Le travail va commencer. Les contre-maîtres envoyés dans différentes directions pour racoler des ouvriers, reviennent avec de nombreuses recrues: ce sont des terrassiers belges, des mineurs piémontais, des maçons ou des tailleurs de pierre d'Ivrée ou de Bielle (dans les États Sardes), des Limousins pour la construction des stations et des maisons de garde. Il a fallu prévoir l'arrivée de toute cette armée d'ouvriers. Les auberges des localités situées dans le voisinage du tracé sont ou trop rares, ou insuffisantes pour abriter tout ce monde. Des cantines sont construites, des baraquements installés, des magasins de vivres approvisionnés, des ambulances fournies de leur matériel et de leur personnel d'infirmiers, de sœurs de charité et de médecins, pour les premiers soins à donner en cas d'accidents, ou pour suppléer à l'absence ou à l'insuffisance des maisons de secours existantes. Enfin, on a dû penser aux besoins de la religion, construire une chapelle pour le culte le plus répandu et lui donner un desservant. Et comme le représentant du Dieu de paix est souvent impuissant à maintenir la bonne harmonie entre ces hommes venus de tous les points de l'horizon et qui trouvent dans l'alcool et dans des liqueurs frelatées le soutien de leurs forces, à côté de la chapelle, on a installé un corps-de-garde, forcés parfois de recourir à des moyens plus persuasifs, à des arguments plus énergiques que la parole.
Telles sont, en résumé, les installations que nécessite la construction d'un chemin de fer, installations préliminaires et qui ne laissent pas que d'avoir une influence notable sur la bonne et la prompte exécution des travaux.
Les tranchées sont attaquées et nos Belges à la grande encolure poussent la brouette. Dans un bon chantier, jamais la brouette pleine ne touche terre. Lorsqu'un rouleur arrive au relai, il ralentit sa marche, son camarade se présente de côté, prend la brouette pleine, fléchit les reins, souvent découverts jusqu'à la ceinture, et reçoit de la main de son camarade l'impulsion du départ. Même reprise au relai suivant, et ainsi de suite jusqu'à la décharge.

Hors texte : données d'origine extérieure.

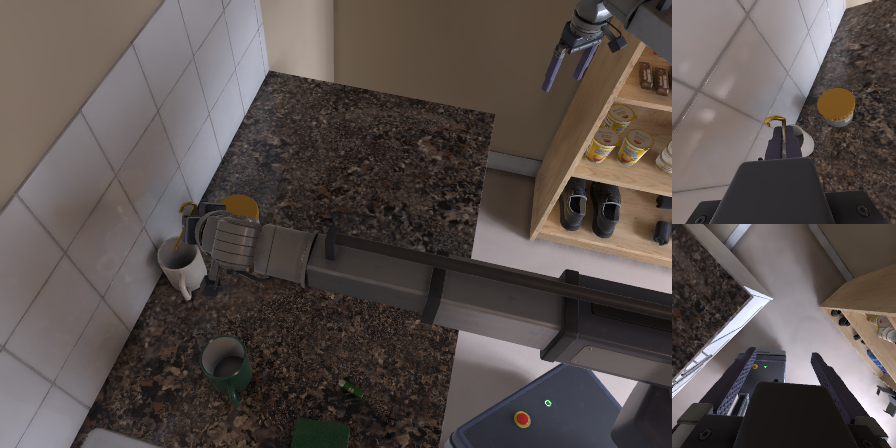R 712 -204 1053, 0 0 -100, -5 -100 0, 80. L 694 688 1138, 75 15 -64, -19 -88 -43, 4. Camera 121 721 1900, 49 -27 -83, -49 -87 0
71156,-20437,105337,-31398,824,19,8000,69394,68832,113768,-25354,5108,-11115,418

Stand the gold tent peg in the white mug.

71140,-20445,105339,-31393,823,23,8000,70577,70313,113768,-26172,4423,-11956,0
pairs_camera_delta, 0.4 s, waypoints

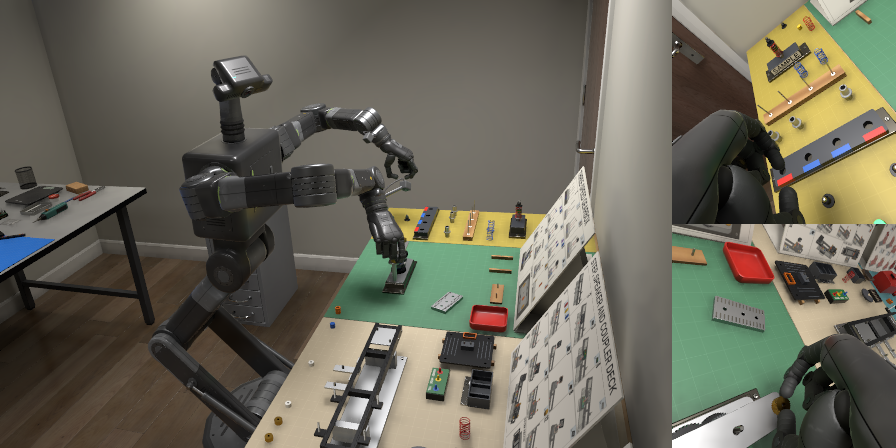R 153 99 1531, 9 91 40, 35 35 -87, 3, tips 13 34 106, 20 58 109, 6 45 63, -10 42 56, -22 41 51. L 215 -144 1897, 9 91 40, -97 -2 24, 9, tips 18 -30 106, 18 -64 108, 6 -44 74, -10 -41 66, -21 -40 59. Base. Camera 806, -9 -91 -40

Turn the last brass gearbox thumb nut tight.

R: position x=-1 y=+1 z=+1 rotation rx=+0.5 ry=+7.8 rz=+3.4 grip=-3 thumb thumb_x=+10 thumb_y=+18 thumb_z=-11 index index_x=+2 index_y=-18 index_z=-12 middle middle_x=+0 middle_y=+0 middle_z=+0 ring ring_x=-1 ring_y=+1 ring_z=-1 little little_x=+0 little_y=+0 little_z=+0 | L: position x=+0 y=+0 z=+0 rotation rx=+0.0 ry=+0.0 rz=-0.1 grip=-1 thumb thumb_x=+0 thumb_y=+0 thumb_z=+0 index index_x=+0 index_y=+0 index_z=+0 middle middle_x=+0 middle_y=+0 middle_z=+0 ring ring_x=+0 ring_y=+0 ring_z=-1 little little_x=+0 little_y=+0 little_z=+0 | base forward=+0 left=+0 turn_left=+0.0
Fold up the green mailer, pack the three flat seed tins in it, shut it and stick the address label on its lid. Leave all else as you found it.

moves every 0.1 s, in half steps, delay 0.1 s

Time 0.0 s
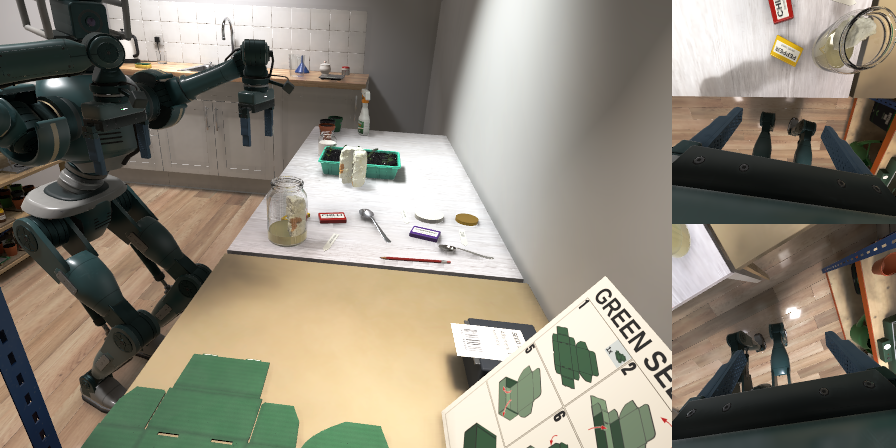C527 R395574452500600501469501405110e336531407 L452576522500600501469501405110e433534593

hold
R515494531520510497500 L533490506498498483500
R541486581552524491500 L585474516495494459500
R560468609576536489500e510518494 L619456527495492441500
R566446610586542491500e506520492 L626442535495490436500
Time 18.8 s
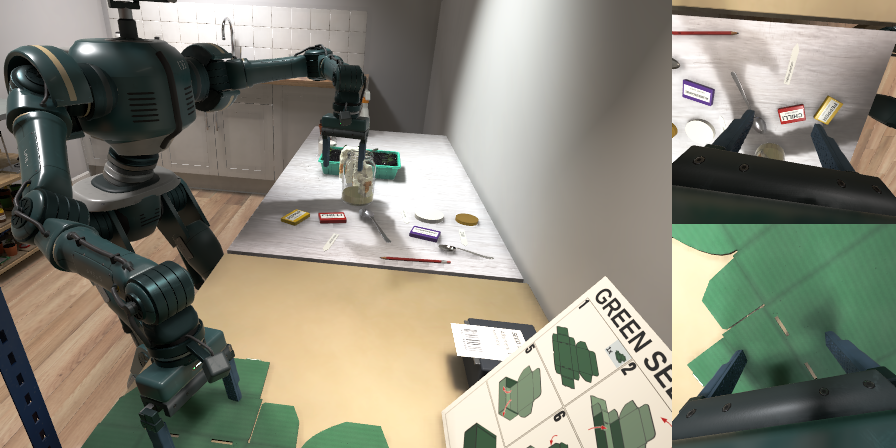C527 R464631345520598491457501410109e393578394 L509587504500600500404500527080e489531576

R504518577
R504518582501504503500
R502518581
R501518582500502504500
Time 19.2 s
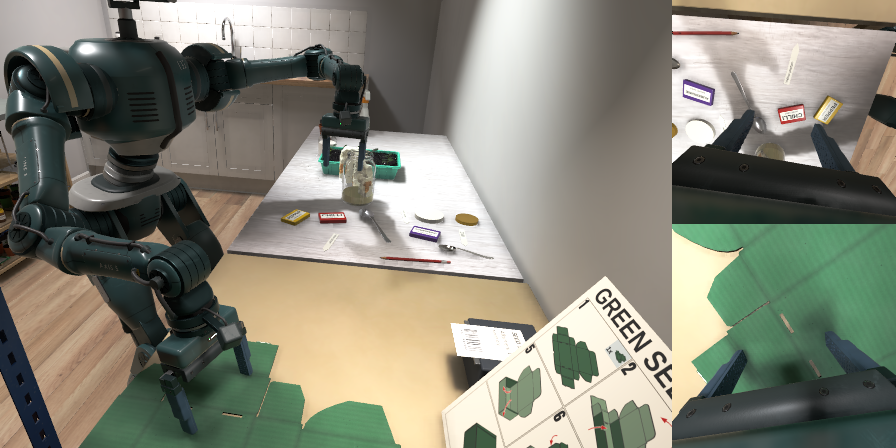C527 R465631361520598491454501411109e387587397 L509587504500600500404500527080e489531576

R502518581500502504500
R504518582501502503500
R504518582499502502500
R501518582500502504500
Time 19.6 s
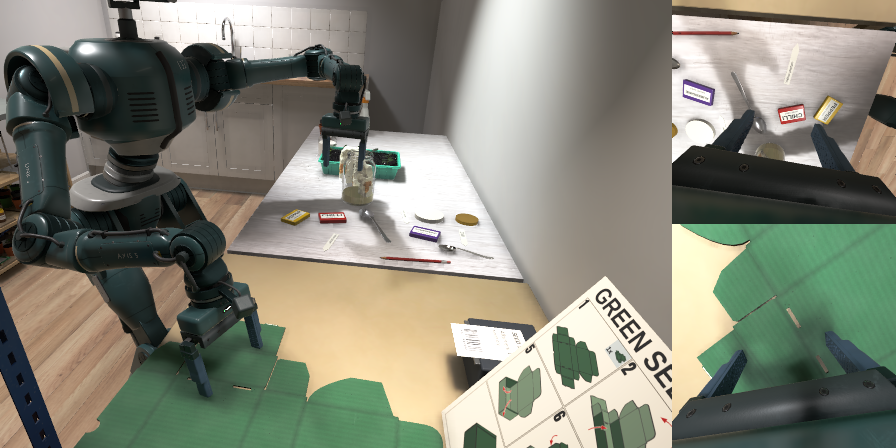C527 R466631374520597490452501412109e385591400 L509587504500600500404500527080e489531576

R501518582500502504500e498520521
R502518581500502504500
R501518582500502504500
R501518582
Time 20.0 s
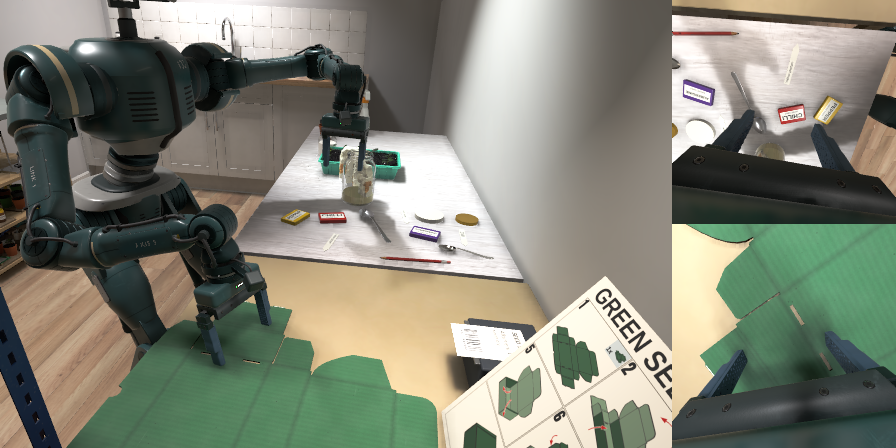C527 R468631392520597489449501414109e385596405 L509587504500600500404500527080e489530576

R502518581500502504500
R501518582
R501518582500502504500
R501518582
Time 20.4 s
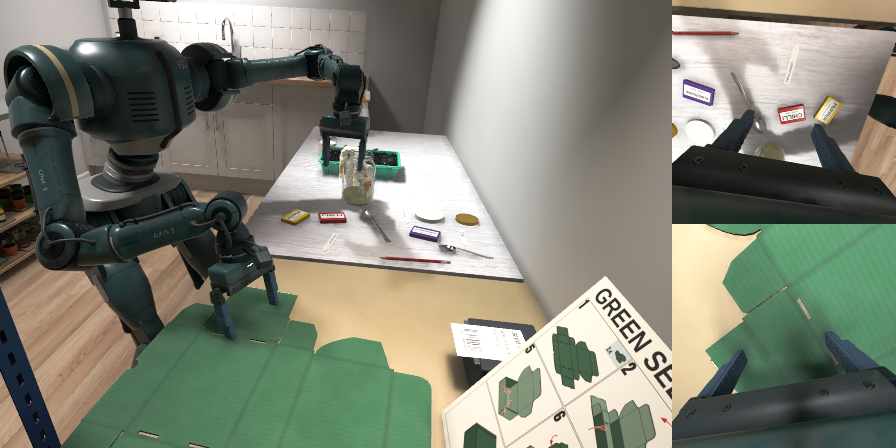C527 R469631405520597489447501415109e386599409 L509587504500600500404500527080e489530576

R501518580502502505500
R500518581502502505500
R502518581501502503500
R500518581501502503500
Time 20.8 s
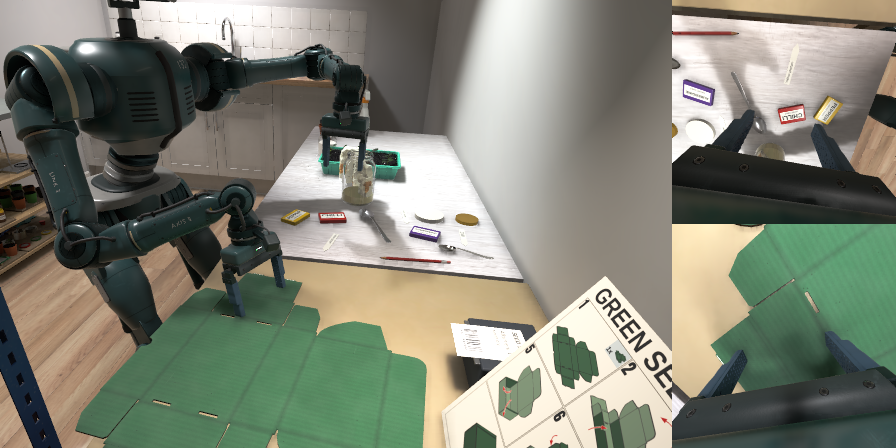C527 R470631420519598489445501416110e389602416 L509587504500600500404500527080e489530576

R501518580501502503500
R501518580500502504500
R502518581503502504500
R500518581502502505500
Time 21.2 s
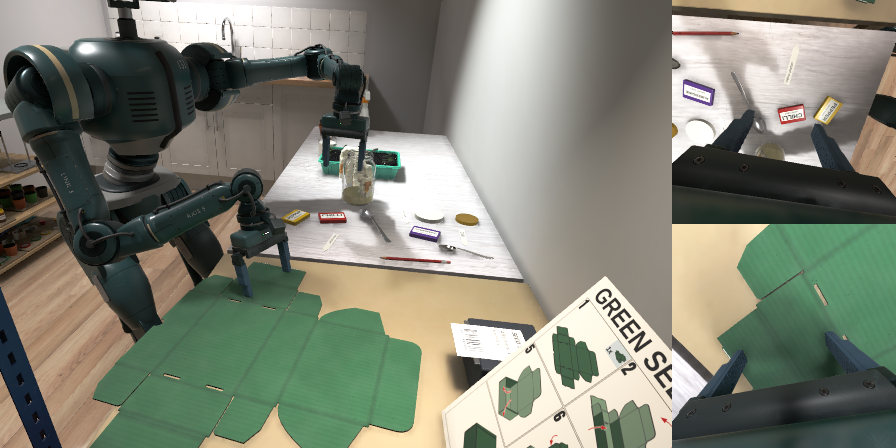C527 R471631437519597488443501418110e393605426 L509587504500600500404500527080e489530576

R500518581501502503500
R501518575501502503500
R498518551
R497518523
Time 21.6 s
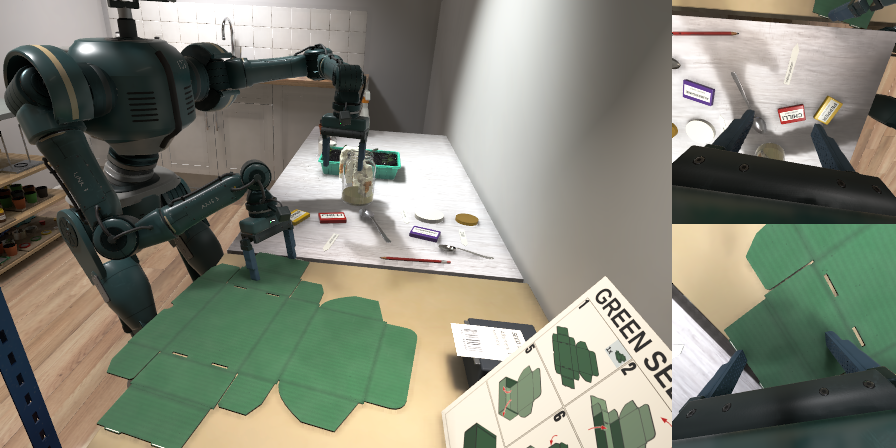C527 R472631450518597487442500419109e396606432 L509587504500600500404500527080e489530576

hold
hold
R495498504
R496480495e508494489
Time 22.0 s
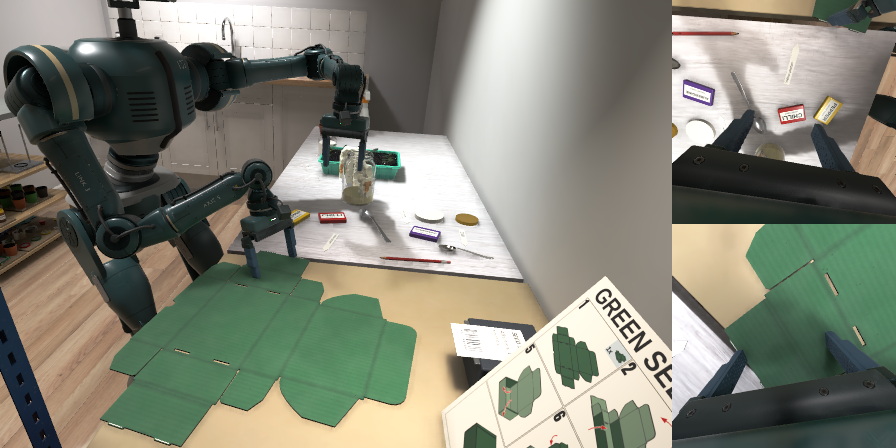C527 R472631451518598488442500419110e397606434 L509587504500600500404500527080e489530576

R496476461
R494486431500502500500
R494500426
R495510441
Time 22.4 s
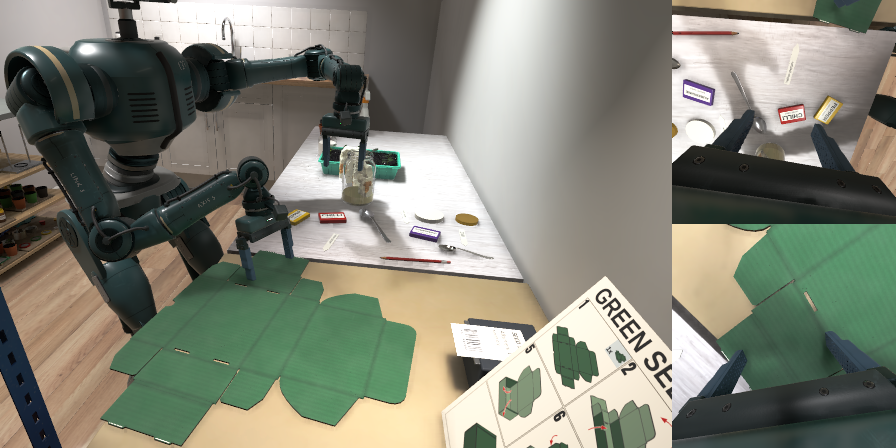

Lorsque la distance de transport atteint 100 mètres, les brouettes cèdent la place aux tombereaux, qui bientôt sont remplacés par des wagons traînés par des chevaux ou par la locomotive. Une plus grande activité se déploie sur le chantier, des pentes sont ménagées pour faciliter le transport des déblais, personne ne chôme. Depuis l'enfant qui porte le bidon à l'eau aromatisée de vinaigre, de café ou d'eau-de-vie, qui manœuvre l'aiguille et s'occupe du graissage des wagons, jusqu'au cheval au large poitrail, à la croupe solide et brillante, tout le monde rivalise d'ardeur. Avez-vous remarqué jamais l'intelligence de ces chevaux qui, sur les grands chantiers, leur ont fait attribuer des fonctions spéciales? Attelés au tombereau, ils vont sans guide de la charge à la décharge, sans jamais abandonner le chemin tracé sur l'étroit remblai qu'ils doivent parcourir. Arrivés au but, ils tournent; un homme ou un enfant culbute le véhicule et la bête revient chercher une nouvelle charge. Attelé au wagon, le cheval prend le nom de lanceur. À quelque distance de la décharge, il fait, sur un cri du charretier, un effort énergique, tend ses traits, raidit ses muscles, fléchit ses jarrets, et de tout son corps élevé sur ses jambes de derrière et buté sur les traverses de la voie, il entraîne sa lourde charge. Pendant quelques secondes, il chemine entre les deux rails. Mais l'impulsion donnée est déjà suffisante pour que le wagon atteigne seul les traverses formant barrage à l'extrémité de la voie; l'attelage est rompu au moyen d'une ficelle et d'une attache à ressort. D'un bond, le cheval escalade le rail et les traverses saillantes qui le portent, et se range sur le côté du remblai. Le wagon vidé, il se retourne et le reconduit à quelques pas sur une voie d'évitement. Tout cela se passe en moins de temps que nous n'en mettons à le dire. Le cheval entend, voit, suit toutes ces manœuvres et les exécute avec une intelligence merveilleuse.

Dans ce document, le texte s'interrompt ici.